Without a child, a marriage does not yield alimony until the 5-year mark is reached. "A short marriage is defined as 1 to 5 years," said Dr. Hüppi, "and a long marriage is 10 or more years." What are the implications of these time periods? "Normally, if you had a long marriage with children you’ll pay alimony until age 65. From a mid-length marriage you'd pay for 5-8 years or until the youngest child is 16 years old. From a short marriage there is no alimony, unless there is a child in which case alimony will be paid through age 16."
Does this create incentives to have a child just before filing a divorce lawsuit, especially when the marriage has been short? "Why not?" says Dr. Hüppi. How about the discrepancy between the financial rewards available to unmarried versus married mothers? The mother who had been in a short-term marriage gets 16 years of alimony in addition to child support. The unmarried mother gets only child support. "For the moment, the father [in an unmarried situation] has only to pay for the kid and not the mother," says Dr. Hüppi. "Parliament in Switzerland is discussing the question about whether to give support to unmarried mothers. Perhaps it will change in 2-3 years."
How about property division? Can you marry someone who earned and saved money before the marriage and then get a share of that money via a divorce lawsuit (as would be typical in Wisconsin, Massachusetts, and many other U.S. states)? "No," says Dr. Hüppi. "Everything that you have before marriage is yours for your whole life. The court divides savings accumulated during the marriage." What's "the marriage"? Is it from the wedding day until the lawsuit is filed or does it include the two-year minimum separation period plus any additional litigation time? "It includes the separation and litigation time," says Dr. Hüppi. "There are people who are specialists in having long proceedings."
What about the additional litigation that U.S. states impose on the self-employed, in which their income is recalculated by attorneys, forensic accountants, and the judge at a cost that may exceed hundreds of thousands of dollars in fees? Dr. Hüppi says that is not possible in Switzerland where tax return data are used for expenses and depreciation, though it is possible to litigate the question of whether or not a person has additional undeclared income.

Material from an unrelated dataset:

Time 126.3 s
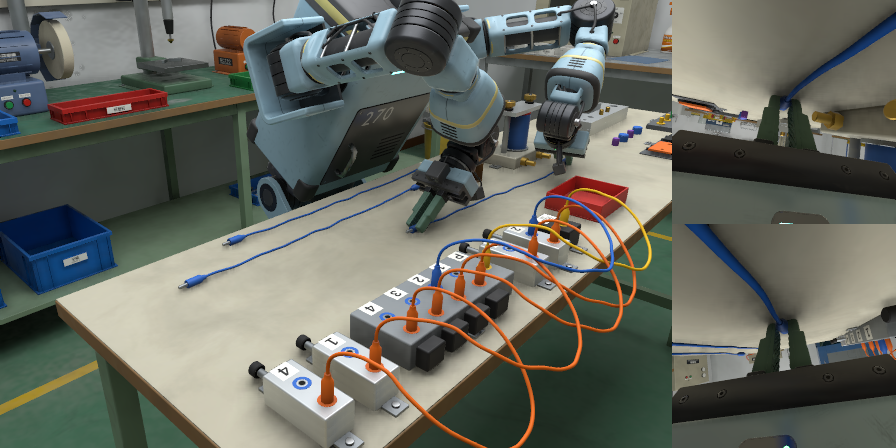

Given that the average after-tax household income in Switzerland is about $31,000 per year (source: OECD), what does Dr. Hüppi think about the fact that it can be more sensible financially to get married and either have a child or stick it out for six years than to go to college and work? "For child it is fair the way it is, but there are more questions and problems about how much you have to pay for your wife, both how much and how long."

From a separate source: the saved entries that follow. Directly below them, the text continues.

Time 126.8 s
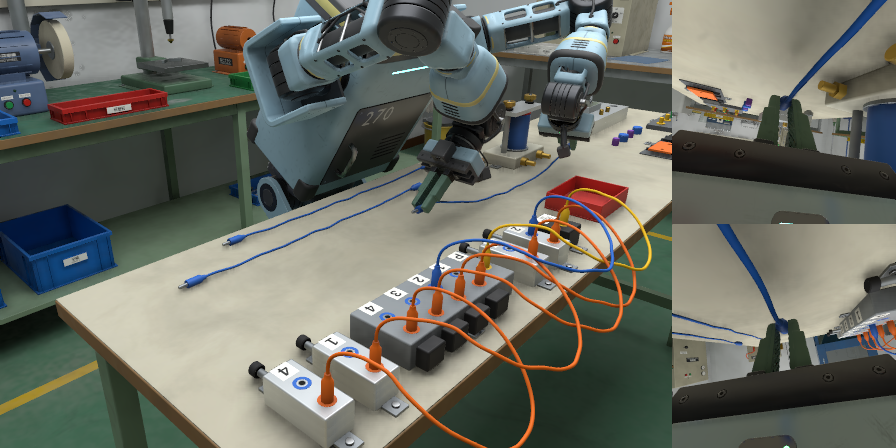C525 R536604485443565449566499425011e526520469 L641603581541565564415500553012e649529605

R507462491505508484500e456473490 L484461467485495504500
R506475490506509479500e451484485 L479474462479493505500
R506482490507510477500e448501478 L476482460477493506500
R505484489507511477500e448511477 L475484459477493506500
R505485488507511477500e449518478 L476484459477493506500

How about the fact that the default parenting time schedule limits a child's contact to 2 nights out of 30 with her father? We mentioned that the statutory schedule in Texas would provide about 11 nights out of 30. Our experience interviewing litigators in the U.S. was that most of them thought that their local laws were fair and in children's best interest despite the fact that the laws were completely different just a few miles away across a state line. Consistent with American litigators' feelings that their own jurisdiction's laws were fair and reasonable, Dr. Hüppi thought that this Swiss visitation law was reasonable given that parents can make an alternative agreement. At the same time, we suspect that Dr. Hüppi is a closet advocate of shared parenting because he said ""In a normal situation where the father is not, for example, a drug addict, I think the best interest of the child is to see the father as much as possible."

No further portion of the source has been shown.